HomeEconomy“A silkier taste”: Paris water is sold in bottles for the first...

“A silkier taste”: Paris water is sold in bottles for the first time

The BE WTR brand wants to supply Parisian hotels in particular. It has invested one million euros.

Is your water in Paris still or sparkling? For the first time, a company has been authorised to bottle water in the capital. Optimised filtration, designer returnable glass bottle: BE WTR is targeting hotels and palaces that wish to limit plastic and consume locally.

In its 300-square-metre warehouse in Paris’s 18th arrondissement, which will open on Wednesday, the Swiss water brand has just started production on its automated bottling line where bottles gently collide to be filled and then closed with a capsule.

Chlorine and contaminating metals are filtered.

“While the city of Paris processes millions and millions of litres at a very high speed, we have much less volume and therefore a longer contact time with our specific filters which allow us to remove even more things and perfect the taste of the water,” summarises Jonathan McNicol, managing director of BE WTR in France.

In addition to “pesticide residues and PFAS (perpetual contaminants, editor’s note) of which we can still find traces in the water from the network” – without exceeding the regulatory thresholds – “chlorine and polluting metals” are also filtered, which gives a better taste, silkier and smoother. There is a real difference with tap water. We have a raw material that is very good and that we promote,” he says.

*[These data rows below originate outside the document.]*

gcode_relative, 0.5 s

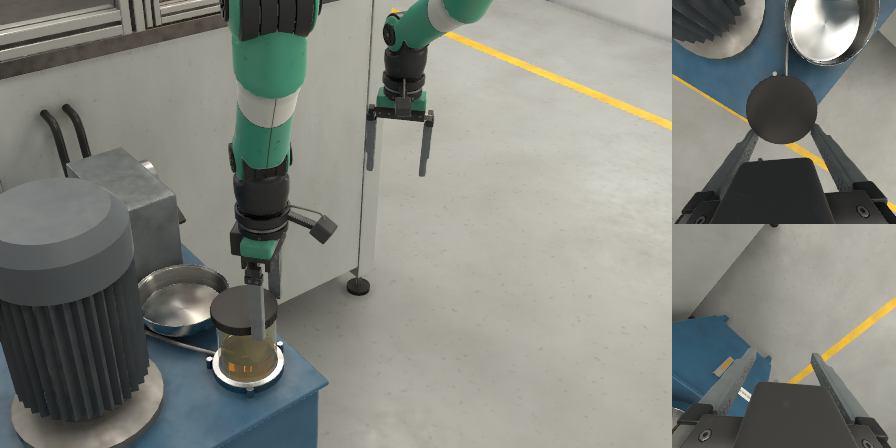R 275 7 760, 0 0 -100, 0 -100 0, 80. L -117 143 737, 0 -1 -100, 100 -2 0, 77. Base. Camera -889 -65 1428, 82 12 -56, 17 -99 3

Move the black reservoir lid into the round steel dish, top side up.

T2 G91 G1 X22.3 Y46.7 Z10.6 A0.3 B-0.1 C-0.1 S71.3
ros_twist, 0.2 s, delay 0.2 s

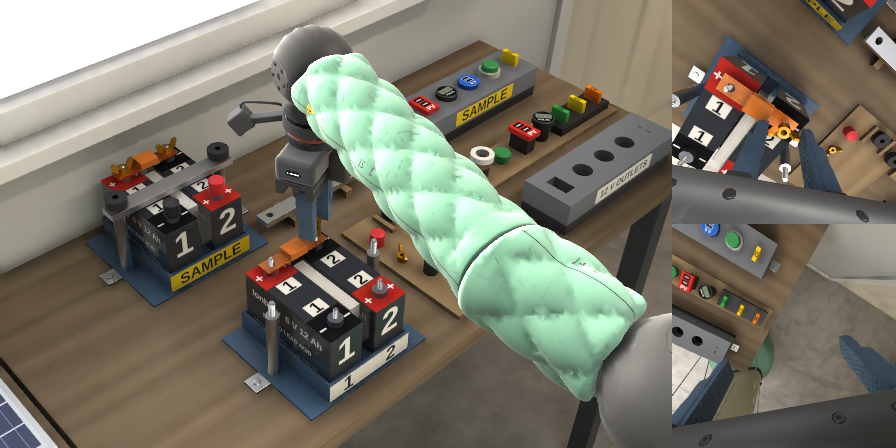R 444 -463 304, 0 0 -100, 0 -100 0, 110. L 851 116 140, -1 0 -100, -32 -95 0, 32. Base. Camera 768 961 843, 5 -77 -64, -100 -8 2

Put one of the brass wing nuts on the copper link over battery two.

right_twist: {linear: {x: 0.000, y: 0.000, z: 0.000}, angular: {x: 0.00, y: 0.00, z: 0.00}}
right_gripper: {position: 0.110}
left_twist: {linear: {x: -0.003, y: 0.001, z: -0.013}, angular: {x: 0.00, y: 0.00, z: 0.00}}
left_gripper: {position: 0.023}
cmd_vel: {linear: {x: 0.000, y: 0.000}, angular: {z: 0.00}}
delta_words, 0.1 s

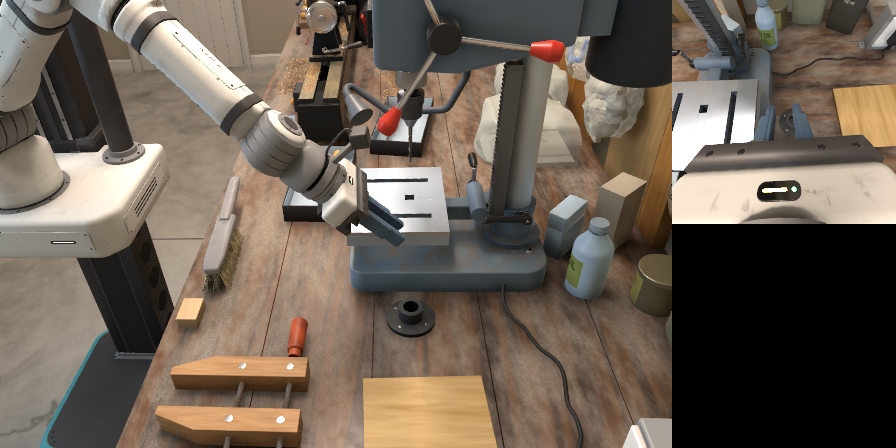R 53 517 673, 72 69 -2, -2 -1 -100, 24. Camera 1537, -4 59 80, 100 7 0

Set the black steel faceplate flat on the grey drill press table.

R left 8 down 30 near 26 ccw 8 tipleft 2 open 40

The Lausanne-based company is the first to have obtained authorisation from the prefecture to bottle Paris water from underground sources.

It has invested one million euros in its Paris headquarters, which can produce up to six million bottles a year, and counts several players in the hotel sector among its first clients, including the Paris giant Accor. “We pay for our cubic metre of water like everyone else and there is no additional tax for bottling this water,” explains Jonathan McNicol.

Bottle reusable more than 200 times.

The final product, a refined bottle with no label and only the brand’s letters engraved on it, “is not necessarily cheaper than mineral water: the basic costs are there, the labour, the investments… we manage to be more or less equivalent or even a little cheaper” than the waters of the large mineral groups that dominate the market, says Jonathan McNicol.

Beyond the “virtuous” aspect of the returnable glass bottle “reusable more than 200 times”, the group also stresses the importance of establishing its small bottling plants in the city centre (as it has already done in Lausanne and will soon do elsewhere) or even within an establishment (this is the case in Dubai within a “resort” of three hotels) in order to limit transport for delivery as much as possible.

In the mineral water industry, “the classic model is a large factory close to the water source, but then there is transport, and we know that this is a very important element in the carbon footprint. We can innovate in the water sector by breaking the carbon footprint while respecting the environment,” believes Mike Hecker, one of the co-founders of Nespresso (successful coffee capsules) and Eden Springs (water from springs).

At the Bristol, a luxury Parisian hotel, Mike Hecker says that bottles of his brand are present in the rooms and conference rooms as well as on the tables of the two starred restaurants.

Brune Poirson, Accor Group’s sustainable development director, said in March that the CAC 40 giant’s choice to offer the Swiss brand’s reusable glass bottles had “accelerated the elimination of plastic water bottles” and was also a response to the fact that “customers are looking for high-end hospitality products.”